TADI siang setelah shalat Jum’at saya diundang Pemprop Jawa Timur untuk berbicara di hadapan para atasan agar supaya bersedia dan mampu mengajak bawahannya untuk memiliki karakter shalih ritual dan shalih sosial. Ada kesadaran memuncak di kalangan pejabat teras bahwa mengubah perilaku yang kurang aktif dan produktif menjadi aktif dan produktif tak akan berhasil sempurna tanpa perbaikan modal dasar bernama potensi spiritual.
Sudah banyak kajian ilmiah yang menyimpulkan bahwa pembinaan dan pengembangan spiritual merupakan sarana paling cepat memulihkan segala jenis penyimpangan prilaku baik secara personal ataupun komunal dalam sebuah institusi, organisasi atau apapun namanya. Sayangnya, selama ini, urusan spiritual seringkali dipinggirkan. Kebanyakan orang adalah menuhankan kemampuan non-spiritual saja.
Mengawali presentasi saya, saya sampaikan bahwa tak perlu sombong, arogan, merasa jumawa karena menjadi atasan. Toh sesungguhnya atasan itu adalah bawahan dari yang lebih atas. Bersikaplah ramah dengan bawahan karena tanpa bawahan maka tak akan ada atasan. Menariknya, orang yang hanya memakai baju atasan tanpa bawahan akan dianggap porno dan saru. Sementara orang yang memakai pakaian bawagan tanpa atasan masih bisa dianggap normal.
Lalu, apa yang membenarkan atasan merasa lebih hebat dari bawahan? Apalagi jika semua bawahan melakukan class action ptotes dan menolak kebijakan atasan. Apa yang bisa dilakukan? Memecat? Ah, itu bukan cara bijak dan jantan. Cara terbijak dan terjantan adalah mampu menemukan solusi damai menyejukkan semua pihak.
Ini tentu saja membutuhkan seni memimpin, the art of leadership. Itu yang saya sampaikan tadi dengan merujuk pada penelitian dari Harvard, Cambridge, Chicago dan Sydney. Panjang sekali jika harus diposting di sini. Copy slide tersedia.
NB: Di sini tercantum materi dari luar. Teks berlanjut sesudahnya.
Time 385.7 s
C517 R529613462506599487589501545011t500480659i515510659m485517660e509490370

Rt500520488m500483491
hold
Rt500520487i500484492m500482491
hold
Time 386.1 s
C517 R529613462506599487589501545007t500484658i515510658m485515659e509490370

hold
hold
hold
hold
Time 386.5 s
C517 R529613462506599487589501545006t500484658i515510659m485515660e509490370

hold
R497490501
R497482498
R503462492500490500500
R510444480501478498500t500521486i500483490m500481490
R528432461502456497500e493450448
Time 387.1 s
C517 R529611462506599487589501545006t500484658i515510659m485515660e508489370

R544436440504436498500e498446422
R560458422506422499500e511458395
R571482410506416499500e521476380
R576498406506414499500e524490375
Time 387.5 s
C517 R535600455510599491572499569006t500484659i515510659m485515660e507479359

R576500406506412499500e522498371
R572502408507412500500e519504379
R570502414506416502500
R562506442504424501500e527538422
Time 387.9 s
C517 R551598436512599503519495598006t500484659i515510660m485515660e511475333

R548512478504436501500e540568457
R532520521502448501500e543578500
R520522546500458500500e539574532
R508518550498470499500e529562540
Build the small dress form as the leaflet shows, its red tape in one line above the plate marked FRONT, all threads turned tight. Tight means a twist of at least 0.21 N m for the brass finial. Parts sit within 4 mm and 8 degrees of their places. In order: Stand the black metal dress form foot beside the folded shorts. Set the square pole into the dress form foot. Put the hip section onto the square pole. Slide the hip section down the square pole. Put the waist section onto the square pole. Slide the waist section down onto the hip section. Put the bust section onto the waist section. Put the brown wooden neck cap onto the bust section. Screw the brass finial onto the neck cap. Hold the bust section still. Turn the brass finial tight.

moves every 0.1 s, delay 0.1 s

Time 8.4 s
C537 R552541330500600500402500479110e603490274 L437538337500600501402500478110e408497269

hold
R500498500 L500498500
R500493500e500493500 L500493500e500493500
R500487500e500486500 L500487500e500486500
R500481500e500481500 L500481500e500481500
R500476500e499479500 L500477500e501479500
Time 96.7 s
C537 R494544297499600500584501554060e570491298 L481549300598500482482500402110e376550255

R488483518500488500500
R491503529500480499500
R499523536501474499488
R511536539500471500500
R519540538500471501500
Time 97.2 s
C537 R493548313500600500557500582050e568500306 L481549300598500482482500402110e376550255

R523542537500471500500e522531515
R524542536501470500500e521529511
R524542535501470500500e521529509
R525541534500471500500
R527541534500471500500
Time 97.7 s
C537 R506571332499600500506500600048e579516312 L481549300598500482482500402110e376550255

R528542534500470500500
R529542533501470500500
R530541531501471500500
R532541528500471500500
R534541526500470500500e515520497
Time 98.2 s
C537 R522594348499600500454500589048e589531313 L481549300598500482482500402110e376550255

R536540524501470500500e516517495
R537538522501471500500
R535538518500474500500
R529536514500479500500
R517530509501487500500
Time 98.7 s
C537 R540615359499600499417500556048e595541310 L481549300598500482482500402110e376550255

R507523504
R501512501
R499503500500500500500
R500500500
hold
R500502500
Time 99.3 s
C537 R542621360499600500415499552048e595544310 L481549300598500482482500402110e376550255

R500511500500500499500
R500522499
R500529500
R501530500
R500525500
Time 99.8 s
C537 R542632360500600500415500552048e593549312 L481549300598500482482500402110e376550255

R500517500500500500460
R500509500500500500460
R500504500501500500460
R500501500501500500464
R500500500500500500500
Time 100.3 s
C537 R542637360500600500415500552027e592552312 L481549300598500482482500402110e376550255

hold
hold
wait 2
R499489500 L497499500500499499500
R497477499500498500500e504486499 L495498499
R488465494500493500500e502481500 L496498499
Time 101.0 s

Seorang Bapak di pelosok Madura kaget ditelpon anaknya yang sudah lama tinggal di Jakarta tanpa kabar. Si anak berkata dengan bangga: “Bapak, maaf lama tidak telpon. Memang saya niat tak akan telpon sebelum menjadi siapa-siapa. Sekarang saya tak lagi menjadi bawahan. Sekarang sudah jadi atasan.” Dengan nada sedih lesu si Bapak menjawab: “Jangan bangga jadi atasan. Kamu tak tahukah bahwa harga bawahan lebih mahal ketimbang atasan?” Salam, AIM. [*]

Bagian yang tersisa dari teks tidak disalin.